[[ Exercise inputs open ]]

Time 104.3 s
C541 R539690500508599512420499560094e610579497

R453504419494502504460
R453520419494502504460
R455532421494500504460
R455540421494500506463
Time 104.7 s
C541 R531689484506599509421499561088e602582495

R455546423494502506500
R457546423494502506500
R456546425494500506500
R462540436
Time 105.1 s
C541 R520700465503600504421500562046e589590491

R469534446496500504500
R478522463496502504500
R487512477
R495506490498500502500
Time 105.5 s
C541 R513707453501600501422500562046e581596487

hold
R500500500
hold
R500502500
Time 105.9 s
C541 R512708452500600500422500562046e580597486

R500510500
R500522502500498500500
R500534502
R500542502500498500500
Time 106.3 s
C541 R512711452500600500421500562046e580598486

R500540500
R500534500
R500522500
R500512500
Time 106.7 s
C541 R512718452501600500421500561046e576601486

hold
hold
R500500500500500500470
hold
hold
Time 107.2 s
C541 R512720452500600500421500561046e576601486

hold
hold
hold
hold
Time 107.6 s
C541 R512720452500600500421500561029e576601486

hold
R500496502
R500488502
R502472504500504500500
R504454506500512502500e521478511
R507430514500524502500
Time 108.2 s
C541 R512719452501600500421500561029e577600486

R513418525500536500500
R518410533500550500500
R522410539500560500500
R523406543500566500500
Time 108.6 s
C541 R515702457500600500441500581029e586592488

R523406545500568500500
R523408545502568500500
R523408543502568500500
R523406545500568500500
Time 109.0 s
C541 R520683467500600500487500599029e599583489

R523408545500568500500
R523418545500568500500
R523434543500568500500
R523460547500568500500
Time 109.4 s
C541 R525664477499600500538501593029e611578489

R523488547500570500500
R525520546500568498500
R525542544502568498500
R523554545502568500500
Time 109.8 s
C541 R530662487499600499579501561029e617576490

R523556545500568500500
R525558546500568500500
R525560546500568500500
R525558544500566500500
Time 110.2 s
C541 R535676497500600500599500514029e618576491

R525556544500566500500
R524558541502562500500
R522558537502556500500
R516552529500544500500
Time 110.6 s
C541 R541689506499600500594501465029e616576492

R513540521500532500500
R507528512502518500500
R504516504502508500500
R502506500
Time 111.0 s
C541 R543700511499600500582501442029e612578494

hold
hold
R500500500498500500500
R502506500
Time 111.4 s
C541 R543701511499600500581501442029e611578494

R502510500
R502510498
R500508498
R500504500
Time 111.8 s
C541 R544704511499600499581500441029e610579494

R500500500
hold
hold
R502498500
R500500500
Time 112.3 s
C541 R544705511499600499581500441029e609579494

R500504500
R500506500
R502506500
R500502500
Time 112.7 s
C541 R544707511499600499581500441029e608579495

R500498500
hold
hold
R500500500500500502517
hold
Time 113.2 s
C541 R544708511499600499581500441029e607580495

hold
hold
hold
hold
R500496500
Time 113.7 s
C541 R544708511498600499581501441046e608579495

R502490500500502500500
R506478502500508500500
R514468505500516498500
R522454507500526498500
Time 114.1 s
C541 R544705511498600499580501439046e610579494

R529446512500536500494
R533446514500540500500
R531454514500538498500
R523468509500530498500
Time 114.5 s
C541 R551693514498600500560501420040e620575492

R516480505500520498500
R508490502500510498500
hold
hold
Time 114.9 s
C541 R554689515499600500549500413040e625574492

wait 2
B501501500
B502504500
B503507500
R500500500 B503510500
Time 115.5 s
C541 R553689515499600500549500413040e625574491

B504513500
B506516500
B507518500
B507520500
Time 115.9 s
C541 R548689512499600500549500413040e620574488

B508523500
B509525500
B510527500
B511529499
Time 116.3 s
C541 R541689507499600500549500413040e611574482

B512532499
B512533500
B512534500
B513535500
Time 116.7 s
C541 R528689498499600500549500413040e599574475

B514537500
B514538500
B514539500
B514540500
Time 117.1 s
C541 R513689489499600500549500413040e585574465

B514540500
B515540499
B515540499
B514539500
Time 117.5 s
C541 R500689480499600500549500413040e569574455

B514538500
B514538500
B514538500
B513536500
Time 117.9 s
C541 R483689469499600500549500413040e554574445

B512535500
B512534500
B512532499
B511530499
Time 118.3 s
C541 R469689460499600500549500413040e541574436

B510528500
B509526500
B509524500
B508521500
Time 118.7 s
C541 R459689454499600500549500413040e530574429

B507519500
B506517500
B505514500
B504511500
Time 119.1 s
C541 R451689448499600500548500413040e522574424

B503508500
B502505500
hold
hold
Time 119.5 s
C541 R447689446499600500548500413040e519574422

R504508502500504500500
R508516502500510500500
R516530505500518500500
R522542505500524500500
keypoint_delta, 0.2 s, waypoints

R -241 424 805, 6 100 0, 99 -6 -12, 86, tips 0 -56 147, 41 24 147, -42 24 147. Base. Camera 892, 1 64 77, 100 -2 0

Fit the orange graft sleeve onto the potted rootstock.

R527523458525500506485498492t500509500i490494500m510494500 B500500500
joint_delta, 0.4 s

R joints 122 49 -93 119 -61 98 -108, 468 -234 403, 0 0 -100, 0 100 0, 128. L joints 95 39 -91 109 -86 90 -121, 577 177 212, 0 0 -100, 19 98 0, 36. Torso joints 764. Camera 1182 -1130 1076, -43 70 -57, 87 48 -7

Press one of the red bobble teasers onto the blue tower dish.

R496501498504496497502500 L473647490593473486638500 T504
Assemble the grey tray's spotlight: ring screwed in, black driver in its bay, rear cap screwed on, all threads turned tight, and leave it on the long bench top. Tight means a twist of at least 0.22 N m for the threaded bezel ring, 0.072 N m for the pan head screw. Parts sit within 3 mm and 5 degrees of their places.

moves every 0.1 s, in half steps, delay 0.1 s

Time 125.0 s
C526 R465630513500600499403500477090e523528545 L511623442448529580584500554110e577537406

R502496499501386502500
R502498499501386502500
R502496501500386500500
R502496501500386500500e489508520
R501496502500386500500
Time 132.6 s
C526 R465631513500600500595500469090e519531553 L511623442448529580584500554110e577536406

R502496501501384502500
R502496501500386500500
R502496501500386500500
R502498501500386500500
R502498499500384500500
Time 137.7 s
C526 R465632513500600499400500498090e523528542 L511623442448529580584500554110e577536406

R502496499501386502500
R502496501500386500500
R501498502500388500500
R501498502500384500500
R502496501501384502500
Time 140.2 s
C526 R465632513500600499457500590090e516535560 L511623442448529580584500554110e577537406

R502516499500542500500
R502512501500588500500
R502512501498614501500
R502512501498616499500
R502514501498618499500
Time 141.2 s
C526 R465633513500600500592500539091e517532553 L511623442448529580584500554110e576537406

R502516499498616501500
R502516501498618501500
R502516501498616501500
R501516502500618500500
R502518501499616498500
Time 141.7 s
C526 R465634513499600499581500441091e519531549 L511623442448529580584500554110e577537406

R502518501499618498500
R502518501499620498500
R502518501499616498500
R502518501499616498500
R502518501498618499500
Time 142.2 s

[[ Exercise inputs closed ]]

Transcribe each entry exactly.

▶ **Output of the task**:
Time 104.3 s
C541 R539690500508599512420499560094e610579497

R453504419494502504460
R453520419494502504460
R455532421494500504460
R455540421494500506463
Time 104.7 s
C541 R531689484506599509421499561088e602582495

R455546423494502506500
R457546423494502506500
R456546425494500506500
R462540436
Time 105.1 s
C541 R520700465503600504421500562046e589590491

R469534446496500504500
R478522463496502504500
R487512477
R495506490498500502500
Time 105.5 s
C541 R513707453501600501422500562046e581596487

hold
R500500500
hold
R500502500
Time 105.9 s
C541 R512708452500600500422500562046e580597486

R500510500
R500522502500498500500
R500534502
R500542502500498500500
Time 106.3 s
C541 R512711452500600500421500562046e580598486

R500540500
R500534500
R500522500
R500512500
Time 106.7 s
C541 R512718452501600500421500561046e576601486

hold
hold
R500500500500500500470
hold
hold
Time 107.2 s
C541 R512720452500600500421500561046e576601486

hold
hold
hold
hold
Time 107.6 s
C541 R512720452500600500421500561029e576601486

hold
R500496502
R500488502
R502472504500504500500
R504454506500512502500e521478511
R507430514500524502500
Time 108.2 s
C541 R512719452501600500421500561029e577600486

R513418525500536500500
R518410533500550500500
R522410539500560500500
R523406543500566500500
Time 108.6 s
C541 R515702457500600500441500581029e586592488

R523406545500568500500
R523408545502568500500
R523408543502568500500
R523406545500568500500
Time 109.0 s
C541 R520683467500600500487500599029e599583489

R523408545500568500500
R523418545500568500500
R523434543500568500500
R523460547500568500500
Time 109.4 s
C541 R525664477499600500538501593029e611578489

R523488547500570500500
R525520546500568498500
R525542544502568498500
R523554545502568500500
Time 109.8 s
C541 R530662487499600499579501561029e617576490

R523556545500568500500
R525558546500568500500
R525560546500568500500
R525558544500566500500
Time 110.2 s
C541 R535676497500600500599500514029e618576491

R525556544500566500500
R524558541502562500500
R522558537502556500500
R516552529500544500500
Time 110.6 s
C541 R541689506499600500594501465029e616576492

R513540521500532500500
R507528512502518500500
R504516504502508500500
R502506500
Time 111.0 s
C541 R543700511499600500582501442029e612578494

hold
hold
R500500500498500500500
R502506500
Time 111.4 s
C541 R543701511499600500581501442029e611578494

R502510500
R502510498
R500508498
R500504500
Time 111.8 s
C541 R544704511499600499581500441029e610579494

R500500500
hold
hold
R502498500
R500500500
Time 112.3 s
C541 R544705511499600499581500441029e609579494

R500504500
R500506500
R502506500
R500502500
Time 112.7 s
C541 R544707511499600499581500441029e608579495

R500498500
hold
hold
R500500500500500502517
hold
Time 113.2 s
C541 R544708511499600499581500441029e607580495

hold
hold
hold
hold
R500496500
Time 113.7 s
C541 R544708511498600499581501441046e608579495

R502490500500502500500
R506478502500508500500
R514468505500516498500
R522454507500526498500
Time 114.1 s
C541 R544705511498600499580501439046e610579494

R529446512500536500494
R533446514500540500500
R531454514500538498500
R523468509500530498500
Time 114.5 s
C541 R551693514498600500560501420040e620575492

R516480505500520498500
R508490502500510498500
hold
hold
Time 114.9 s
C541 R554689515499600500549500413040e625574492

wait 2
B501501500
B502504500
B503507500
R500500500 B503510500
Time 115.5 s
C541 R553689515499600500549500413040e625574491

B504513500
B506516500
B507518500
B507520500
Time 115.9 s
C541 R548689512499600500549500413040e620574488

B508523500
B509525500
B510527500
B511529499
Time 116.3 s
C541 R541689507499600500549500413040e611574482

B512532499
B512533500
B512534500
B513535500
Time 116.7 s
C541 R528689498499600500549500413040e599574475

B514537500
B514538500
B514539500
B514540500
Time 117.1 s
C541 R513689489499600500549500413040e585574465

B514540500
B515540499
B515540499
B514539500
Time 117.5 s
C541 R500689480499600500549500413040e569574455

B514538500
B514538500
B514538500
B513536500
Time 117.9 s
C541 R483689469499600500549500413040e554574445

B512535500
B512534500
B512532499
B511530499
Time 118.3 s
C541 R469689460499600500549500413040e541574436

B510528500
B509526500
B509524500
B508521500
Time 118.7 s
C541 R459689454499600500549500413040e530574429

B507519500
B506517500
B505514500
B504511500
Time 119.1 s
C541 R451689448499600500548500413040e522574424

B503508500
B502505500
hold
hold
Time 119.5 s
C541 R447689446499600500548500413040e519574422

R504508502500504500500
R508516502500510500500
R516530505500518500500
R522542505500524500500
keypoint_delta, 0.2 s, waypoints

R -241 424 805, 6 100 0, 99 -6 -12, 86, tips 0 -56 147, 41 24 147, -42 24 147. Base. Camera 892, 1 64 77, 100 -2 0

Fit the orange graft sleeve onto the potted rootstock.

R527523458525500506485498492t500509500i490494500m510494500 B500500500
joint_delta, 0.4 s

R joints 122 49 -93 119 -61 98 -108, 468 -234 403, 0 0 -100, 0 100 0, 128. L joints 95 39 -91 109 -86 90 -121, 577 177 212, 0 0 -100, 19 98 0, 36. Torso joints 764. Camera 1182 -1130 1076, -43 70 -57, 87 48 -7

Press one of the red bobble teasers onto the blue tower dish.

R496501498504496497502500 L473647490593473486638500 T504
Assemble the grey tray's spotlight: ring screwed in, black driver in its bay, rear cap screwed on, all threads turned tight, and leave it on the long bench top. Tight means a twist of at least 0.22 N m for the threaded bezel ring, 0.072 N m for the pan head screw. Parts sit within 3 mm and 5 degrees of their places.

moves every 0.1 s, in half steps, delay 0.1 s

Time 125.0 s
C526 R465630513500600499403500477090e523528545 L511623442448529580584500554110e577537406

R502496499501386502500
R502498499501386502500
R502496501500386500500
R502496501500386500500e489508520
R501496502500386500500
Time 132.6 s
C526 R465631513500600500595500469090e519531553 L511623442448529580584500554110e577536406

R502496501501384502500
R502496501500386500500
R502496501500386500500
R502498501500386500500
R502498499500384500500
Time 137.7 s
C526 R465632513500600499400500498090e523528542 L511623442448529580584500554110e577536406

R502496499501386502500
R502496501500386500500
R501498502500388500500
R501498502500384500500
R502496501501384502500
Time 140.2 s
C526 R465632513500600499457500590090e516535560 L511623442448529580584500554110e577537406

R502516499500542500500
R502512501500588500500
R502512501498614501500
R502512501498616499500
R502514501498618499500
Time 141.2 s
C526 R465633513500600500592500539091e517532553 L511623442448529580584500554110e576537406

R502516499498616501500
R502516501498618501500
R502516501498616501500
R501516502500618500500
R502518501499616498500
Time 141.7 s
C526 R465634513499600499581500441091e519531549 L511623442448529580584500554110e577537406

R502518501499618498500
R502518501499620498500
R502518501499616498500
R502518501499616498500
R502518501498618499500
Time 142.2 s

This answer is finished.